寛永五年。長崎奉行所与力佐々木伊織は狩りの帰りに川で汗を流していたところ、左腕をマムシに噛まれた。激しい痛みに耐えられずにしゃがみ込むと、偶然通りかかった野良着姿の娘登世が駆け寄ると口で毒を吸い出した。彼女の迅速な手当てにより伊織は酷く苦しまずに済んだのだった。小作人の家族と慎ましい生活を送る登世に好意を持った彼は度々訪れるようになったが、ある日家の様子がいつも違うことに気づいた。登世の姿を捜していると荒れた家から御用聞きの弥吉が現れ、この家の者は邪宗徒として奉行所に連行したと言った。動揺した伊織が証拠の品を見せよと言うと、弥吉は懐から十字架の首飾りを取り出して見せたのだった。

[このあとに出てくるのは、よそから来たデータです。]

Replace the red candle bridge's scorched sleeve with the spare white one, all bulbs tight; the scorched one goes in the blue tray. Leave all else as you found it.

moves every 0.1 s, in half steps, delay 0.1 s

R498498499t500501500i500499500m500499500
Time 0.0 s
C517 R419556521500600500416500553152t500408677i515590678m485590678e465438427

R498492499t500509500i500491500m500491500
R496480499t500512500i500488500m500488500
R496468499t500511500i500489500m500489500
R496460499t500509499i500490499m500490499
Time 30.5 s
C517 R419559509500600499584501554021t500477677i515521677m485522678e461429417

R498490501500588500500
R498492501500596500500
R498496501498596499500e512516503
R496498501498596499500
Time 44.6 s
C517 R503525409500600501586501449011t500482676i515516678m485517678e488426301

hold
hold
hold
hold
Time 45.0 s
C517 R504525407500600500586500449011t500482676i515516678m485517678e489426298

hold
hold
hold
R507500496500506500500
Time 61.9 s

徳川幕府は封建支配を維持するために犯罪者に対して常に厳刑を以ってあたった。特に禁教令に背く邪宗徒への弾圧は凄惨を極め、その拷問刑罰は残虐なものだった。長崎奉行高坂主膳は拷問を娯楽と考えており、お仕置場で行われる拷問のやり方に飽きれば筆頭与力の黒田掃門に新たな手段を考えてもらうのだ。そして時には欲求に応えるために自ら手を下した。ある夜、伊織を部屋に呼び出した主膳は若いお前にもっと働き甲斐のある役職につけてやると言った。恐縮する伊織に主膳は宿直の役を命ずると言い渡し、その代わりに如何様なことがあってもその場を離れてはならぬと約束させた。間もなく奥の部屋に灯りがともるとそこには手足を縛られた裸の登世が布団の上にいた。自ら命を絶てない邪宗徒の教えを逆手にとって主膳は登世を辱め処女を奪ったのだった。その様子を見せつけられた伊織だったがどうしようもなかった。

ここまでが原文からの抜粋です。